No intake system operates in a vacuum. Network partitions, KMS throttling, or ambiguous jurisdictional signals require deterministic fallback routing. The router implements a three-tier escalation matrix:

  1. Circuit-Breaker Fallback: If the KMS or GeoIP resolver exceeds timeout thresholds, the payload is routed to a regional dead-letter queue (DLQ) with a PENDING_ENCRYPTION state. A background worker retries with exponential backoff.
  2. Jurisdictional Ambiguity: When signal confidence falls below 0.60 or conflicts cannot be resolved via the precedence matrix, the router defaults to Jurisdiction.UNKNOWN and routes to a MANUAL_TRIAGE queue. The SLA clock is paused until a compliance officer assigns a definitive jurisdiction.
  3. Taxonomy Mismatch: If request_type normalization fails (e.g., consumer submits “remove my data” which maps ambiguously between deletion and opt-out), the payload is flagged with a REQUIRES_CLARIFICATION status. Automated email templates are dispatched to the consumer, and the intake event is parked in a CLARIFICATION_HOLD state.
class FallbackRouter:
    def route_with_fallback(self, envelope: dict, confidence: float) -> str:
        if confidence < 0.60:
            return self._send_to_queue("MANUAL_TRIAGE", envelope, status="AMBIGUOUS_JURISDICTION")
        if envelope.get("kms_error"):
            return self._send_to_queue("ENCRYPTION_DLQ", envelope, status="KMS_FAILURE")
        return self._send_to_queue("FULFILLMENT_WORKER", envelope, status="READY")

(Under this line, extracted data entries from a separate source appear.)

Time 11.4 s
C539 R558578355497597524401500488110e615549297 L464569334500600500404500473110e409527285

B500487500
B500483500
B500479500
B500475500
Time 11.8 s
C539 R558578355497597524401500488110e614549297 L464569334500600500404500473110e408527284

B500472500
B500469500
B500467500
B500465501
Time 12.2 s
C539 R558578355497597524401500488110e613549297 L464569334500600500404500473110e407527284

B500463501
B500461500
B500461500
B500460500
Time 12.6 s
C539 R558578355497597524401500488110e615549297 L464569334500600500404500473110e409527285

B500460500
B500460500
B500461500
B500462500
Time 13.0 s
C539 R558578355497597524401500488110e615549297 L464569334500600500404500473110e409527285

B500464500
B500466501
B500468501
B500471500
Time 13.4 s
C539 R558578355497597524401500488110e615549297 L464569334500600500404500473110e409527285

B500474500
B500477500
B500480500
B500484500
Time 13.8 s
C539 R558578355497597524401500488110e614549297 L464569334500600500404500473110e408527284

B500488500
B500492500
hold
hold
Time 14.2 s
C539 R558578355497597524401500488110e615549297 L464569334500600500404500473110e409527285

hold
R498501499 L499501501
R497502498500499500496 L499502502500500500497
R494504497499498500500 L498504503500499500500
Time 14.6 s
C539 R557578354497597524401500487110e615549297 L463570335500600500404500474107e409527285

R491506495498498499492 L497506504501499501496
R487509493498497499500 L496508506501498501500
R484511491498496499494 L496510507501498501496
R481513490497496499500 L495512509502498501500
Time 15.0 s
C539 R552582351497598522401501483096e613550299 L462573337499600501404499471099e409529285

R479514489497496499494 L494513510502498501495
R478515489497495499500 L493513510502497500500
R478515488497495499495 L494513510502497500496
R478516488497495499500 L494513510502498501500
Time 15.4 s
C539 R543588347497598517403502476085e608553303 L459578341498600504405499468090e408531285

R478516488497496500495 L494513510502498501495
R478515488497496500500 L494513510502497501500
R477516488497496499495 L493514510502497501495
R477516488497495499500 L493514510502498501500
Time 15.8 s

6. Observability & Debugging Routing Anomalies

The routing decision is serialized into an immutable JSON audit record, capturing the exact signal weights, jurisdictional overrides, and computed deadline. Privacy engineering teams rely on this structured audit trail to rapidly isolate routing anomalies. Each log entry must include:

  • correlation_id
  • signal_matrix_snapshot
  • jurisdiction_override_reason
  • sla_computed_at
  • routing_destination_queue

When debugging duplicate submissions or SLA drift, engineers query the audit store using the correlation ID. Idempotency checks at the ingress gateway prevent double-processing, while structured logging ensures that every state transition is traceable across distributed queues. By enforcing strict schema validation, deterministic precedence matrices, and envelope encryption at the boundary, the jurisdiction-aware intake router transforms regulatory complexity into a predictable, auditable engineering workflow.